Ch. 11 : *Sentiment et dépendance absolue chez Schleiermacher* – 
Christian Berner

Ch. 12 : *Entre besoin et amour : l’homme de l’illusion religieuse selon 
Feuerbach* – Arnaud François

La philosophie allemande de la fin du XVIII^e siècle et du début du 
XIX^e siècle valorise extraordinairement la raison. Une idée-clé est que 
rien –  ni savoir, ni valeur, ni pouvoir  – ne saurait échapper à la 
raison comme instance explicative et critique. Toutefois, la raison 
peut-elle à elle seule fournir une pensée adéquate ? Peut-elle se passer 
des sentiments, voire des croyances, si elle entend connaître autre 
chose que des ombres et formuler une morale qui ne soit pas desséchante ?
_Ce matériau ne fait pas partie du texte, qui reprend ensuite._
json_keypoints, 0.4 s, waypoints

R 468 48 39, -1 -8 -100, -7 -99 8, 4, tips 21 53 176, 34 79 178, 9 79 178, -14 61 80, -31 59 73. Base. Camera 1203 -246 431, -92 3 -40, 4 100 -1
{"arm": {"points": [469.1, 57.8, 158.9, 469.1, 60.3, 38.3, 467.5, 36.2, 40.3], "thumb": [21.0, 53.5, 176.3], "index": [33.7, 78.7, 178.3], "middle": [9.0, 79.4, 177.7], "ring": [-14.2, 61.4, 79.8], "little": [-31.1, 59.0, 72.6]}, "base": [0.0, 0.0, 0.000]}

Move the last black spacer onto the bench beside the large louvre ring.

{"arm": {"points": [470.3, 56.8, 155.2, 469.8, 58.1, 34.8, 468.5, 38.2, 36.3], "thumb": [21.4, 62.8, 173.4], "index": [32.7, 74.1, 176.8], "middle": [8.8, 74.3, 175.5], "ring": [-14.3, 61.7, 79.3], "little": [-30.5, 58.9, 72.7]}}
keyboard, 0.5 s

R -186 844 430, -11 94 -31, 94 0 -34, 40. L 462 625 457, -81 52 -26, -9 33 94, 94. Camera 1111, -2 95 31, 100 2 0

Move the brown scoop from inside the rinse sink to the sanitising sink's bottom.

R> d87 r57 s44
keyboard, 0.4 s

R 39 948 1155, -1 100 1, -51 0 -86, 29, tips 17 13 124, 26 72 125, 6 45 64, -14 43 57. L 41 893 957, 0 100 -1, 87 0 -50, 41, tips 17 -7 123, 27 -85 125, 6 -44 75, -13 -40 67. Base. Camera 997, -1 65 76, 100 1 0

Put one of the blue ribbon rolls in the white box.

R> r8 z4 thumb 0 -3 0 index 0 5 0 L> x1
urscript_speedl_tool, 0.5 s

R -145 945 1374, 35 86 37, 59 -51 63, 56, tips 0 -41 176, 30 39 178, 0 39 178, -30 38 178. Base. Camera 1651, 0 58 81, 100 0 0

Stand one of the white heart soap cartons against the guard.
Cet ouvrage étudie le rapport entre la pensée rationnelle et 
l’affectivité dans les débats qui se nouent autour de Kant, dans le 
post-kantisme et l’idéalisme allemand, ainsi que chez les successeurs de 
Hegel – depuis les Méditations bibliques de Hamann jusqu’à L’Esprit du 
christianisme de Feuerbach. Les contributions ici réunies s’efforcent 
non seulement de mettre en évidence les conceptualisations 
individuelles, mais aussi de repérer comment les problématiques 
circulent et se transforment d’un auteur à l’autre. L’hypothèse est que 
les œuvres de la période étudiée forment une transition entre les grands 
rationalismes post-cartésiens, fascinés par la déduction abstraite, et 
la mise en cause de la raison dans les vitalismes de la fin du XIX^e siècle.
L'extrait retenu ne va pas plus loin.